A voice actor, you say? Count me in like the Count counts countable items. It seems there are quite a few male characters in this, no?
>> No. 39821

Addendum: are these lines a rough draft, or a final version?
>> No. 40086
Okay, seems like I'm getting an overwhelmingly negative reaction. Guess the project's shelved for now. Also, I would've tried to be a designer, holding Skype meetings to concern issues and brainstorm ideas. I certainly wouldn't try to take the credit and run.
>> No. 40087
Yeah, project's cancelled. Sorry for being a waste of bandwidth.
>> No. 40088
Don't let it bring you down.
Thing is you can't just come up with an idea. You'll always need some art, or at least some application showing off some of the features you want to have.
And it's also important for you: you can't really know if you're gonna go through a project until you've worked on the first pieces of it.

If you have ideas, and you want to work on videogames, the best thing to do is work on your videogame-making skills.

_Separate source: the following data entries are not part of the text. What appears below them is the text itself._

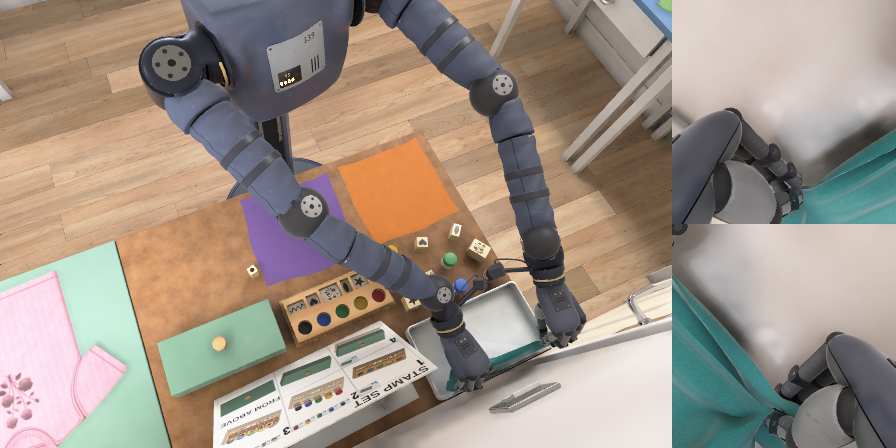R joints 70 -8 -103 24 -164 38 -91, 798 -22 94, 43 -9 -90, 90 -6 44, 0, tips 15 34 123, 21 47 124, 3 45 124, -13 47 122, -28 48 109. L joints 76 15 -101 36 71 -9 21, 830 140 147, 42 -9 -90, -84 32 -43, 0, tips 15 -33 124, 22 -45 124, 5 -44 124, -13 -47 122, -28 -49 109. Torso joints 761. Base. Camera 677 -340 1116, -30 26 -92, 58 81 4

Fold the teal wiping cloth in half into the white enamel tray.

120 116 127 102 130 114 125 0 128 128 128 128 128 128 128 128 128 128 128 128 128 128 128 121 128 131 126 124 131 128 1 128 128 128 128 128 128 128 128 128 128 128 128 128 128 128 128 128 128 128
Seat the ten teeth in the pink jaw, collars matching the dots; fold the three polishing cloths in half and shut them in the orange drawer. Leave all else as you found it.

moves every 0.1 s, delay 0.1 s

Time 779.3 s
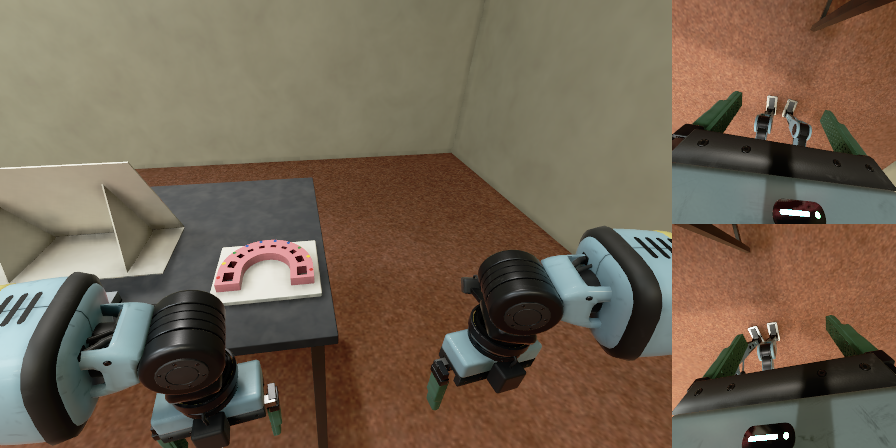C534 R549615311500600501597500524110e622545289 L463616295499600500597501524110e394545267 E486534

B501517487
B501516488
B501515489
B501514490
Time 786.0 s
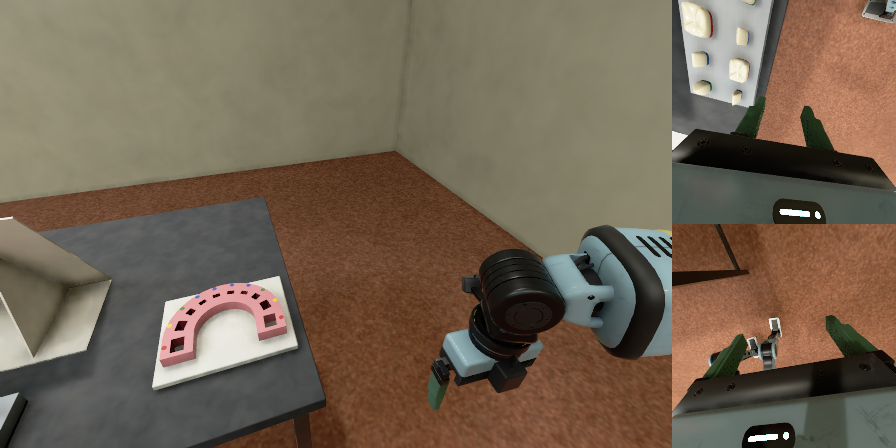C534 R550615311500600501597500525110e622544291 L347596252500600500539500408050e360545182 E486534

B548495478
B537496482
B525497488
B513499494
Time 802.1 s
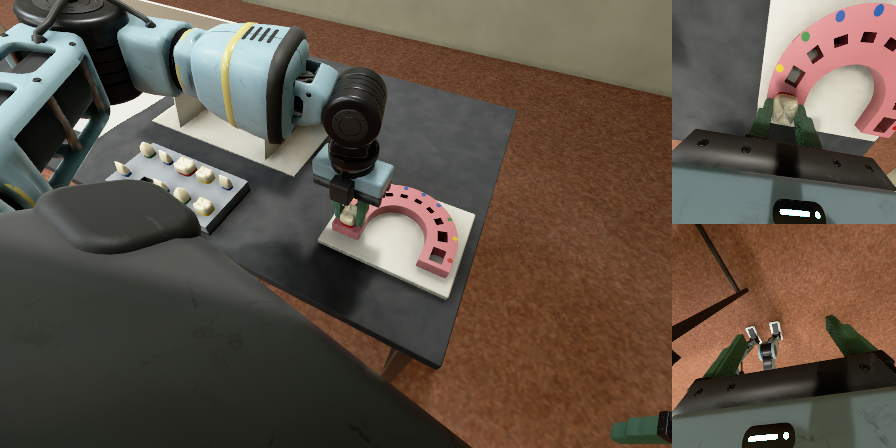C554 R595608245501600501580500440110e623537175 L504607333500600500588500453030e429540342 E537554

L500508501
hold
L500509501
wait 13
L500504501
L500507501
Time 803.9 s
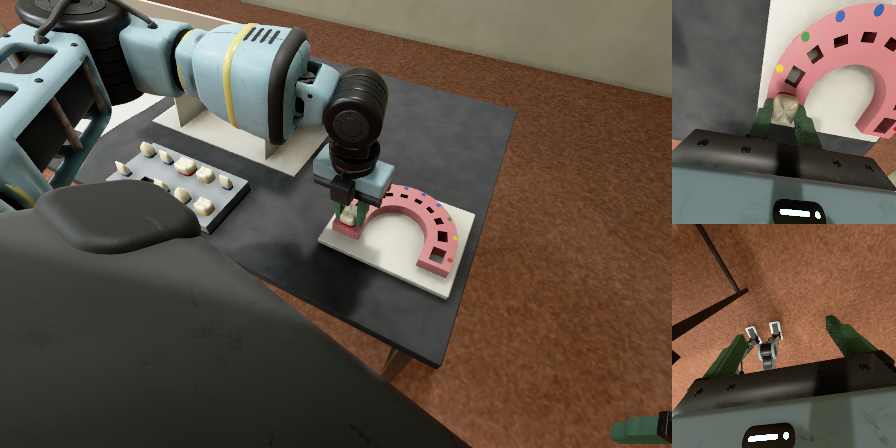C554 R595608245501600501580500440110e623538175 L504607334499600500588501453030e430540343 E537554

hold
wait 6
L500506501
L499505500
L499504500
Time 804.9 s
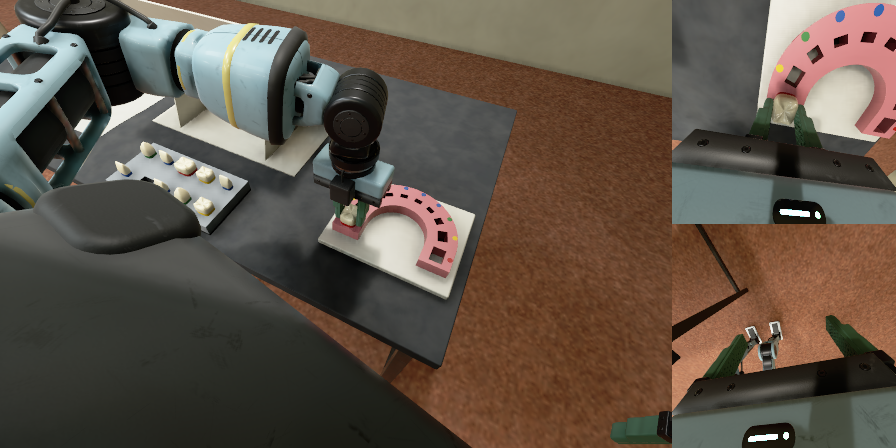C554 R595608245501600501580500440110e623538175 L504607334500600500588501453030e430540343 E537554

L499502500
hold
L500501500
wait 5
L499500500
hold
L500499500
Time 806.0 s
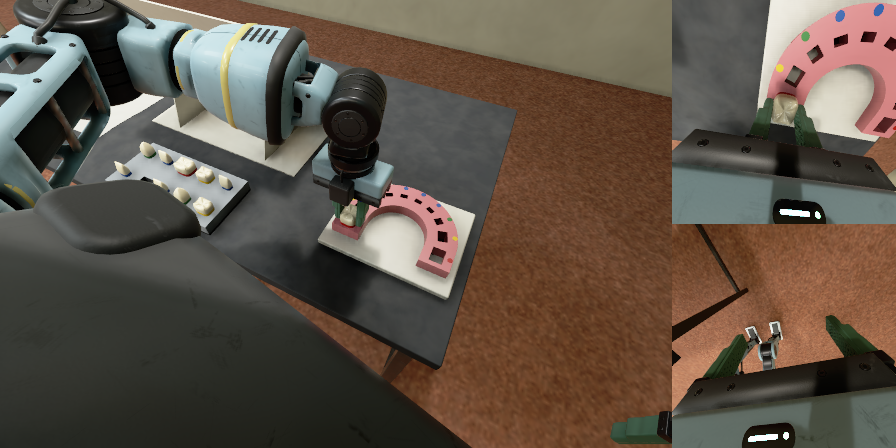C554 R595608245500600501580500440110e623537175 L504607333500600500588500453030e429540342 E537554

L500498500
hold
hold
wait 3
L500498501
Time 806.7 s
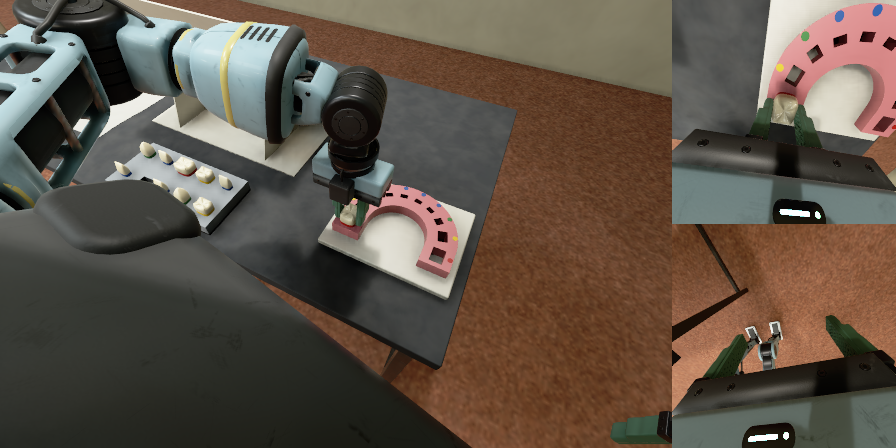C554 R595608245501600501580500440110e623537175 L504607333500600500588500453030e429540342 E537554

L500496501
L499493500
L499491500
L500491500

You also have to do the things in order: there's no point in looking for voice actors if you don't already have something to voice. If the project is canceled, they would just have worked for nothing.
You can't start the actual game development before having a game-engine ready.
>> No. 40094

Actually, let him cancel this for good.
Just as he was told, merely being "the ideas guy" is never enough to make a project work, and at least he was mature enough to realize and admit this.

If you want to make a game project, you should get sure to have the bare minimum skills to carry a big chunk of the work all by yourself, otherwise don't even try. It's even written on /collab/ project guidelines, which means even the Mods agree with this.
>> No. 40118
I can do voice work. I've been told I do good characters, especially creepy or humorous characters. Maybe not so much for the serious, protagonist characters but I'd try for that too if you want me to.
>> No. 40119

He just said he was going to cancell this project because he didn't had the skills to make it true.

But other projects could use your voice work anyways.
>> No. 40138
You've got a good start on the project description, but it could use some more fleshing out. The "gameplay" section is pretty good, and sounds similar to something like Diablo, Torchlight, or Bastion. I'm a big fan of all three, and would love to see something like that with ponies. Provided that lines up with your concept of how the game works (your description of it as a "platformer" would appear to be at odds with what I'm imagining in my head), I'd be down with offering my abilities as a programmer should things progress to that point.

Two caveats: First, I'm a Linux developer, so for me to be of any use to this project, the game would need to be cross-platform (not really a problem since you're still at the design stage). Second, I'm a systems programmer, not an application programmer -- you'd still need somepony who knew the ins and outs of working with rendering engines.
>> No. 40147
Thanks for the support. I'm planning on getting a degree in game design, and I've already picked out classes to support that. Maybe the project could wait until then, when I have the experience, but there's a chance that Mulp-Fim will be over by then. Indefinite hold is the best option, it seems.